Funny things kids say

Some people give their children terrible names. Here is a small collection of some of them.

Showing 21 to 40 of 51
I once looked after a kid called Rogan Josh, named after the Melbourne Cup winner. Parents were so chuffed with themselves (they were very horsey). Weren't so pleased when it was pointed out that the horse was actually named after a popular Indian curry! I think they wanted to change it afterwards. Proves research can save a bit of embarrassment later.
Schacobii. Say what?
Wayne Kerr. A name no doubt given by parents who didn't know what this name sounds like.
Echo. This is a bad name to start with, but imagine it on a secondborn identical twin?
Force. Another very manly man name for a little boy.
Rainbow. What next, sibling called ... lollypops?
Teresa. Not a great name for the daughter of Mr. and Mrs. Green. She'll get it right in the neck once she gets to school.
Jaysen. Not an especially bad name, but not a good one either. Assuming this is pronounced "Jason", this child will need to spell their name out to people for the rest of their life.
Ellashaye. Definitely a good stripper name - a young lady by this name was in the Miss Nude competition. But it sounds like it was inspired by the Ella Bache line of beauty products ...
La Dynasty. This will always be my favorite bad baby name. Not only is it terrible to begin with, but apparently the mother is irritated that people keep calling her baby "Lady Nasty".
Twins, Maximillian Hercules and Merlin Redbad.

None of those names are bad on their own per se (although some are a few hundred years past their time), but the way they are paired and then paired again, that is quite the combination - spy, Greek god, wizard and pirate.
Mike Rose. On a biologist. Say it fast. Microbes! Geddit?

Apparently he gets comments all the time. Poor man should have chosen a different profession.
Knifth.
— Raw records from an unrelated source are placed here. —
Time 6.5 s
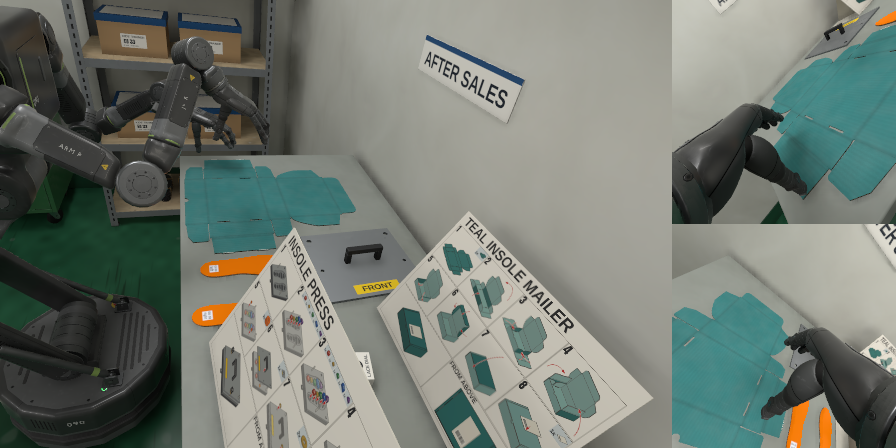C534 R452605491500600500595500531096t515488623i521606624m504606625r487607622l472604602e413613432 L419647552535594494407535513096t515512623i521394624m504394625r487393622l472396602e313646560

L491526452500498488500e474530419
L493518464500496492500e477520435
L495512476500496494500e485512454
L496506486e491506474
I don't like this name. It is very bad and some people in Saudi didn't like it. I think it animal's name ^_^
If you don't have the money to buy yourself the best consumer goods, you can be sure your child will be blessed with all the class these expensive brand names bestow if you just name your children after the best of the best. Mercedes, Chanel, Gucci, you know the deal.
Angel. Just imagine the pressure.
Mayleaka. I'm sure it sounds lovely, but the spelling just makes me think that this would be the worst possible name for a boat.
Thanks to the popularity of the weight loss show "The Biggest Loser", there is now a growing number of little boys inflicted with the name "Commando".

For those not familiar with the show, the Commando is a trainer with a military training style.
You know you spend far too much time on Facebook when you actually call your kid "Like".
First name Rescue. Middle name C (just C, the letter) and last name Hopper.

Rescue C Hopper.
When your son's name is Rascal, you can call him "you little Rascal" all you like. But what happens when he gets older and wants a job, or woe betide he grows up to be a very quiet, well behaved lad?